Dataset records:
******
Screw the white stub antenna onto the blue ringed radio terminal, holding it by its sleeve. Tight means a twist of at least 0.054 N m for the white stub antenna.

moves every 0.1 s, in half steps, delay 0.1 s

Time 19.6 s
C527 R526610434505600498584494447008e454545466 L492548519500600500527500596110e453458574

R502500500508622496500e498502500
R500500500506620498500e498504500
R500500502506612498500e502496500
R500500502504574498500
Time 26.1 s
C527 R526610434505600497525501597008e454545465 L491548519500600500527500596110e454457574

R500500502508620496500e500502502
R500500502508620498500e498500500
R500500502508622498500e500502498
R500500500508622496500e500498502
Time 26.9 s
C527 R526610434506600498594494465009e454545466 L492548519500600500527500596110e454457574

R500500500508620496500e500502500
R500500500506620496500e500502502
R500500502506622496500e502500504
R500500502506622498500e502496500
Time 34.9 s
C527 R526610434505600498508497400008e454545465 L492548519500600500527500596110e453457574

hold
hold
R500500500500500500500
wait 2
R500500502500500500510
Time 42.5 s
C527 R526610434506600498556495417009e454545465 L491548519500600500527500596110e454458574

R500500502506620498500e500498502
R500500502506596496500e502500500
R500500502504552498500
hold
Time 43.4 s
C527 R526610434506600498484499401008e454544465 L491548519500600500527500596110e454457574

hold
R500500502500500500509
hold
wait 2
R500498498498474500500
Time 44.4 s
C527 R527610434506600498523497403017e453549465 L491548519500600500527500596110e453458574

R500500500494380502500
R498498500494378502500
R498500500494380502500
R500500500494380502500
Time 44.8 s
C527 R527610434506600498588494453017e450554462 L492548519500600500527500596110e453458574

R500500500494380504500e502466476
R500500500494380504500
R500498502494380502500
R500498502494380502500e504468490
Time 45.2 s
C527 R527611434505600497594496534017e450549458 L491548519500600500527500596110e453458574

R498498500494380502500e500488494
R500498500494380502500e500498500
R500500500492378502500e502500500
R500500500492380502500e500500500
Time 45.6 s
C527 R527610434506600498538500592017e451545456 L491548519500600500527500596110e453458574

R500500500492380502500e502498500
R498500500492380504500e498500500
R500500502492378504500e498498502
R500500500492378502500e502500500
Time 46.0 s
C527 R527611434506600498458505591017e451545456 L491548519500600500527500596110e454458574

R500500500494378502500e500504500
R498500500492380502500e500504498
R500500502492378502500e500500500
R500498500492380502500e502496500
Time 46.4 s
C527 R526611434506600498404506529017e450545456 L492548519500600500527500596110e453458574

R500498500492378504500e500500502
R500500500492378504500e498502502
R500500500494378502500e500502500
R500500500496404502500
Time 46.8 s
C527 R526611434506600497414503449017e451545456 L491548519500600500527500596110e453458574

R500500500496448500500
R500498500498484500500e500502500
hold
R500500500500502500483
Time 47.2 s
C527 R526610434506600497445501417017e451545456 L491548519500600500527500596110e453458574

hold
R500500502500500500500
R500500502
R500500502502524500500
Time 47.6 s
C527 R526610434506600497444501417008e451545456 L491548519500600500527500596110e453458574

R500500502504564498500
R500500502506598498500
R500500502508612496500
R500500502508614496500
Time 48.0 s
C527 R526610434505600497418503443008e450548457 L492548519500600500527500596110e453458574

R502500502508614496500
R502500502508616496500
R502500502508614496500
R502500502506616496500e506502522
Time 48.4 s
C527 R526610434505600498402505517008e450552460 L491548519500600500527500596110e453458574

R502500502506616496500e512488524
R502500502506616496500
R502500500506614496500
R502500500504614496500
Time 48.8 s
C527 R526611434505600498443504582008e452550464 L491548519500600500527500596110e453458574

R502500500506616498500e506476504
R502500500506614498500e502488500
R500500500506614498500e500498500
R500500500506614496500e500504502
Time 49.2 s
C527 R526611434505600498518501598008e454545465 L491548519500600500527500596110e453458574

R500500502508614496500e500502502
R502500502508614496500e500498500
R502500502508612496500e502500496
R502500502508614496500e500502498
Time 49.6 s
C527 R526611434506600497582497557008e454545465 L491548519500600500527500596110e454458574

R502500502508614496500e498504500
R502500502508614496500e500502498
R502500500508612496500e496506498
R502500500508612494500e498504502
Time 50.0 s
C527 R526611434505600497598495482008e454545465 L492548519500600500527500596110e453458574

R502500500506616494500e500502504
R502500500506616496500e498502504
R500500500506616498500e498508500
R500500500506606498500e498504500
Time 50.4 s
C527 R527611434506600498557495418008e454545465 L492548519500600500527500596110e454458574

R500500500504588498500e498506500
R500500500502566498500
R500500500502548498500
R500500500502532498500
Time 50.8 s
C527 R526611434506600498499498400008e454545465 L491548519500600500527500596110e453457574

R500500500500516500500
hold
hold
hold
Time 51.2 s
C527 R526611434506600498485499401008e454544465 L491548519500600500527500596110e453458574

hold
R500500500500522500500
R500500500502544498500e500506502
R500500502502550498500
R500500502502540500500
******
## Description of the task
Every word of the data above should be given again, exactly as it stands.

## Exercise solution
Screw the white stub antenna onto the blue ringed radio terminal, holding it by its sleeve. Tight means a twist of at least 0.054 N m for the white stub antenna.

moves every 0.1 s, in half steps, delay 0.1 s

Time 19.6 s
C527 R526610434505600498584494447008e454545466 L492548519500600500527500596110e453458574

R502500500508622496500e498502500
R500500500506620498500e498504500
R500500502506612498500e502496500
R500500502504574498500
Time 26.1 s
C527 R526610434505600497525501597008e454545465 L491548519500600500527500596110e454457574

R500500502508620496500e500502502
R500500502508620498500e498500500
R500500502508622498500e500502498
R500500500508622496500e500498502
Time 26.9 s
C527 R526610434506600498594494465009e454545466 L492548519500600500527500596110e454457574

R500500500508620496500e500502500
R500500500506620496500e500502502
R500500502506622496500e502500504
R500500502506622498500e502496500
Time 34.9 s
C527 R526610434505600498508497400008e454545465 L492548519500600500527500596110e453457574

hold
hold
R500500500500500500500
wait 2
R500500502500500500510
Time 42.5 s
C527 R526610434506600498556495417009e454545465 L491548519500600500527500596110e454458574

R500500502506620498500e500498502
R500500502506596496500e502500500
R500500502504552498500
hold
Time 43.4 s
C527 R526610434506600498484499401008e454544465 L491548519500600500527500596110e454457574

hold
R500500502500500500509
hold
wait 2
R500498498498474500500
Time 44.4 s
C527 R527610434506600498523497403017e453549465 L491548519500600500527500596110e453458574

R500500500494380502500
R498498500494378502500
R498500500494380502500
R500500500494380502500
Time 44.8 s
C527 R527610434506600498588494453017e450554462 L492548519500600500527500596110e453458574

R500500500494380504500e502466476
R500500500494380504500
R500498502494380502500
R500498502494380502500e504468490
Time 45.2 s
C527 R527611434505600497594496534017e450549458 L491548519500600500527500596110e453458574

R498498500494380502500e500488494
R500498500494380502500e500498500
R500500500492378502500e502500500
R500500500492380502500e500500500
Time 45.6 s
C527 R527610434506600498538500592017e451545456 L491548519500600500527500596110e453458574

R500500500492380502500e502498500
R498500500492380504500e498500500
R500500502492378504500e498498502
R500500500492378502500e502500500
Time 46.0 s
C527 R527611434506600498458505591017e451545456 L491548519500600500527500596110e454458574

R500500500494378502500e500504500
R498500500492380502500e500504498
R500500502492378502500e500500500
R500498500492380502500e502496500
Time 46.4 s
C527 R526611434506600498404506529017e450545456 L492548519500600500527500596110e453458574

R500498500492378504500e500500502
R500500500492378504500e498502502
R500500500494378502500e500502500
R500500500496404502500
Time 46.8 s
C527 R526611434506600497414503449017e451545456 L491548519500600500527500596110e453458574

R500500500496448500500
R500498500498484500500e500502500
hold
R500500500500502500483
Time 47.2 s
C527 R526610434506600497445501417017e451545456 L491548519500600500527500596110e453458574

hold
R500500502500500500500
R500500502
R500500502502524500500
Time 47.6 s
C527 R526610434506600497444501417008e451545456 L491548519500600500527500596110e453458574

R500500502504564498500
R500500502506598498500
R500500502508612496500
R500500502508614496500
Time 48.0 s
C527 R526610434505600497418503443008e450548457 L492548519500600500527500596110e453458574

R502500502508614496500
R502500502508616496500
R502500502508614496500
R502500502506616496500e506502522
Time 48.4 s
C527 R526610434505600498402505517008e450552460 L491548519500600500527500596110e453458574

R502500502506616496500e512488524
R502500502506616496500
R502500500506614496500
R502500500504614496500
Time 48.8 s
C527 R526611434505600498443504582008e452550464 L491548519500600500527500596110e453458574

R502500500506616498500e506476504
R502500500506614498500e502488500
R500500500506614498500e500498500
R500500500506614496500e500504502
Time 49.2 s
C527 R526611434505600498518501598008e454545465 L491548519500600500527500596110e453458574

R500500502508614496500e500502502
R502500502508614496500e500498500
R502500502508612496500e502500496
R502500502508614496500e500502498
Time 49.6 s
C527 R526611434506600497582497557008e454545465 L491548519500600500527500596110e454458574

R502500502508614496500e498504500
R502500502508614496500e500502498
R502500500508612496500e496506498
R502500500508612494500e498504502
Time 50.0 s
C527 R526611434505600497598495482008e454545465 L492548519500600500527500596110e453458574

R502500500506616494500e500502504
R502500500506616496500e498502504
R500500500506616498500e498508500
R500500500506606498500e498504500
Time 50.4 s
C527 R527611434506600498557495418008e454545465 L492548519500600500527500596110e454458574

R500500500504588498500e498506500
R500500500502566498500
R500500500502548498500
R500500500502532498500
Time 50.8 s
C527 R526611434506600498499498400008e454545465 L491548519500600500527500596110e453457574

R500500500500516500500
hold
hold
hold
Time 51.2 s
C527 R526611434506600498485499401008e454544465 L491548519500600500527500596110e453458574

hold
R500500500500522500500
R500500500502544498500e500506502
R500500502502550498500
R500500502502540500500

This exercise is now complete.